Prolonged inflammation and lymphedema in mice lacking neuropilin (Nrp)-2. A: Ear swelling versus time after delayed-type hypersensitivity (DTH) reactions in Nrp2^+/+ [wild type (WT); circle], Nrp2^+/− [heterozygous (HET); triangle], and Nrp2^−/− [knockout (KO); square] mice (representative of three independent experiments). B: Hematoxylin and eosin (H&E) staining of ear sections from WT (bottom panel) or Nrp2 KO (top panel) mice after DTH (day 4).

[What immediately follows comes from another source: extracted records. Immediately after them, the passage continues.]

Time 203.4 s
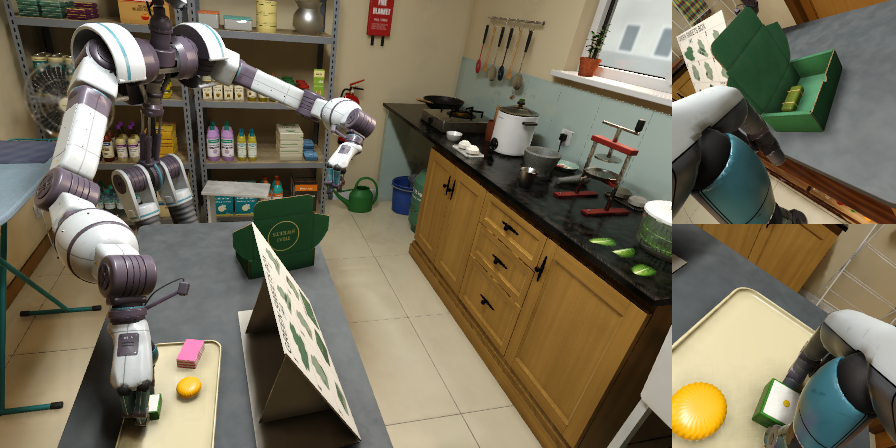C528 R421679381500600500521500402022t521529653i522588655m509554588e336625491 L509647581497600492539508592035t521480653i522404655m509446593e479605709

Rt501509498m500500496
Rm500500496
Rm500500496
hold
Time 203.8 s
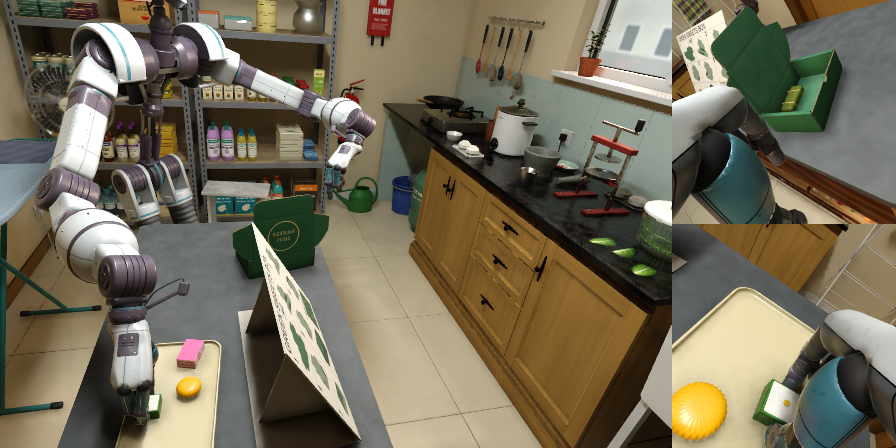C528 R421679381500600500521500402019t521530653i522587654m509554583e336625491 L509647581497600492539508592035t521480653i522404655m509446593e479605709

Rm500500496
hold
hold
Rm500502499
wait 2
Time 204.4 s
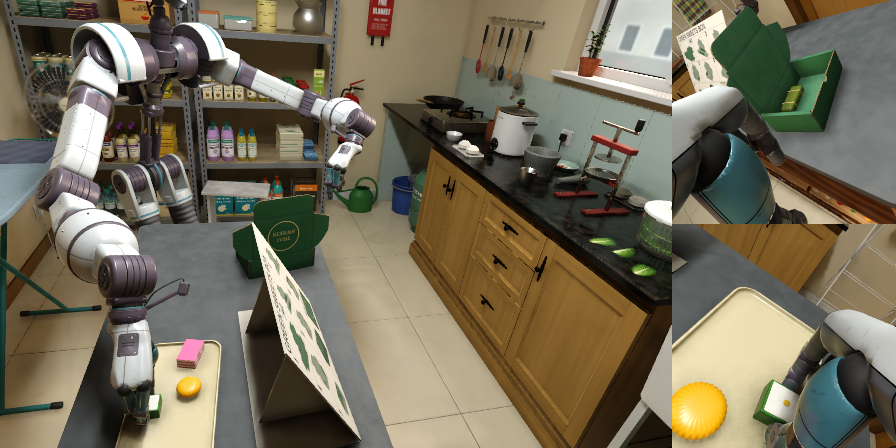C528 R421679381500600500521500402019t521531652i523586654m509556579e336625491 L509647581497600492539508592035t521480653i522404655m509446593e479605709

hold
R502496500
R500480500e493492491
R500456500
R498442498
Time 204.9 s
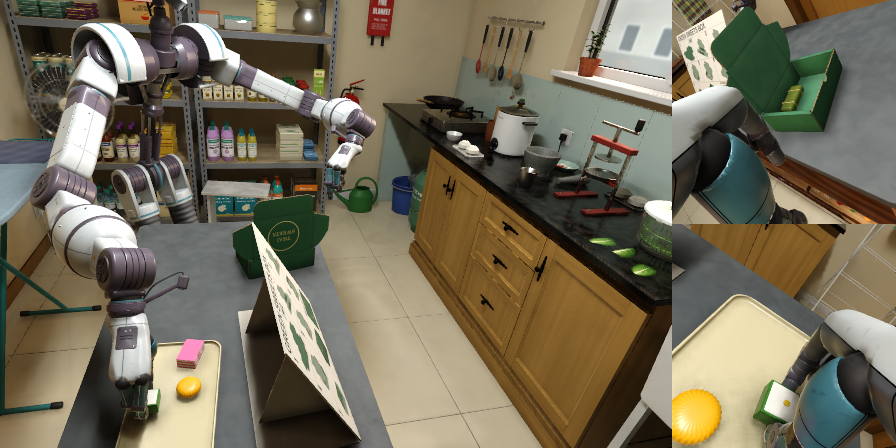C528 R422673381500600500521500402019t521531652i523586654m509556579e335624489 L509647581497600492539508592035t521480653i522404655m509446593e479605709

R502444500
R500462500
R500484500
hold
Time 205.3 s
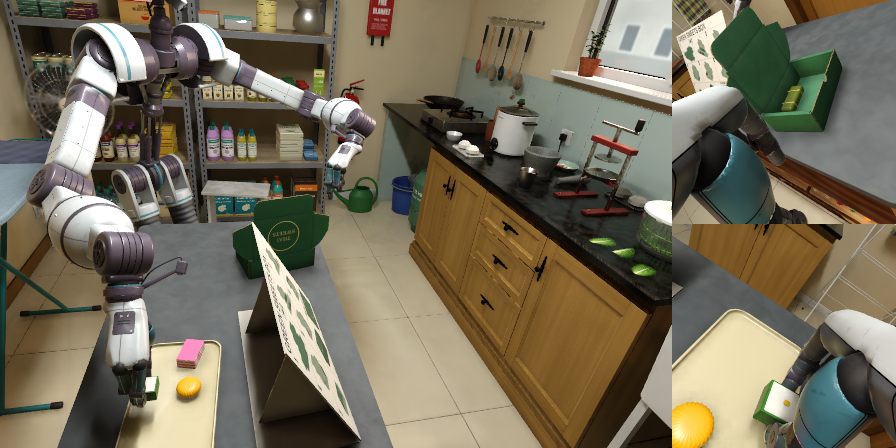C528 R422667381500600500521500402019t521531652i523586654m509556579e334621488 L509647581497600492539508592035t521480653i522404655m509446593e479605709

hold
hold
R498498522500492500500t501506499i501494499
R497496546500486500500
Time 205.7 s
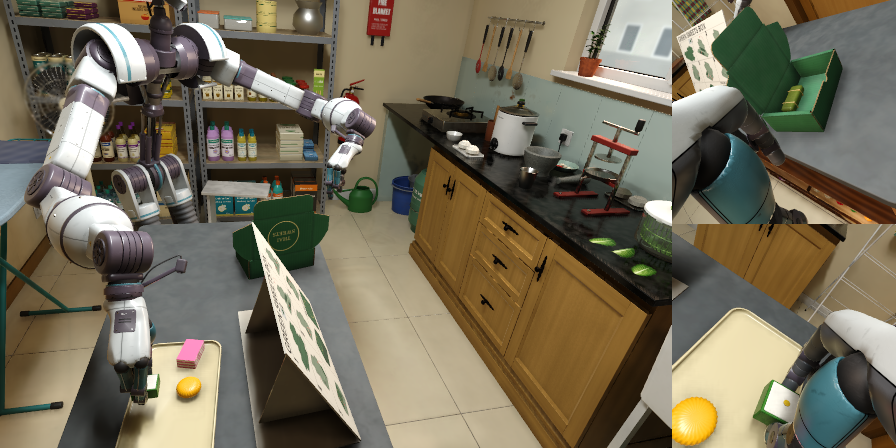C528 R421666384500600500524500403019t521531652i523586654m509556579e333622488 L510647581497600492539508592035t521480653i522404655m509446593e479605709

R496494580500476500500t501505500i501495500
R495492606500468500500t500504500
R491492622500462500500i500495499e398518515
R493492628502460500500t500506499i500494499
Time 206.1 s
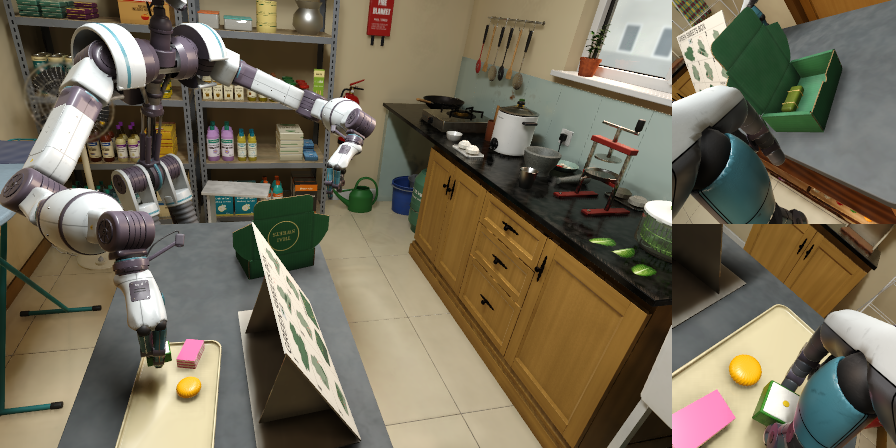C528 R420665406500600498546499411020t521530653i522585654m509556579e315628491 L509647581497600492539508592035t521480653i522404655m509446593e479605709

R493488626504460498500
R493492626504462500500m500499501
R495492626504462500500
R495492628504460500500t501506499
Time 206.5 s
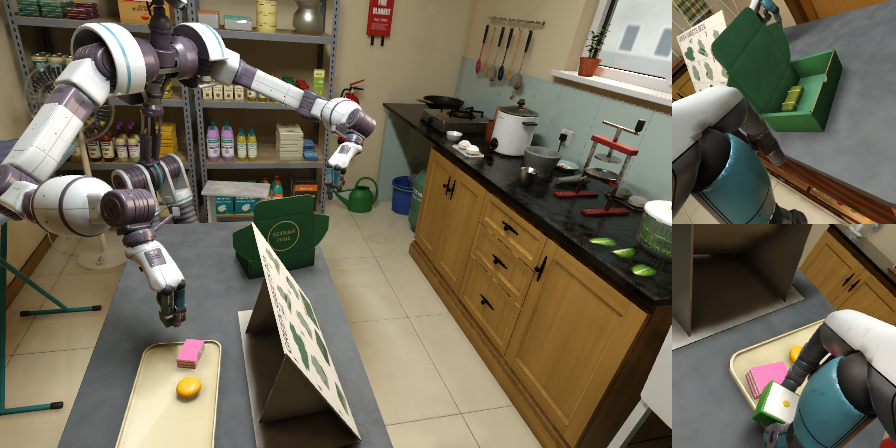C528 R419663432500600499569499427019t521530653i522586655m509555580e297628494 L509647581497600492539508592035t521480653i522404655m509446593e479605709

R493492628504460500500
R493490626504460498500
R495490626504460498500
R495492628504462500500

Nrp2^−/− ears are thicker than WT littermate ears; swelling is more pronounced in the outer ear. C: Cryosections stained for lymphatic vessel endothelial hyaluronic acid receptor (LYVE)-1 (red) 1 day after challenge reveal lymphatic capillaries. Ear sections from WT mice (left panel) show dilated superficial lymphatic capillaries near the epidermis (arrows) and in the deeper dermis near the cartilage. Nrp2 KO mice (right panel) show only deeper lymphatic vessels and lack superficial capillaries. D and E: The distance from the epidermis to the nearest lymphatic capillary was measured in inflamed ears in adult mice (D) and in normal embryonic day 18 (E18) skin (E). Lymphatic capillaries were 5-fold deeper in the inflamed ears and 2.5-fold deeper in normal embryonic skin. F: The retention of Evans Blue dye was quantified after 16 hours in WT and Nrp2 KO ears on day 4 after DTH. Lymphatic drainage was 2.5-fold less in the Nrp2 KO mice compared to that in the WT mice. Data are expressed as means ± SEM. n = 5 mice per group (A and F); n = 4 mice per group (D and E). ^∗P < 0.05, ^∗∗P < 0.01, and ^∗∗∗P < 0.001. Scale bars = 100 μm.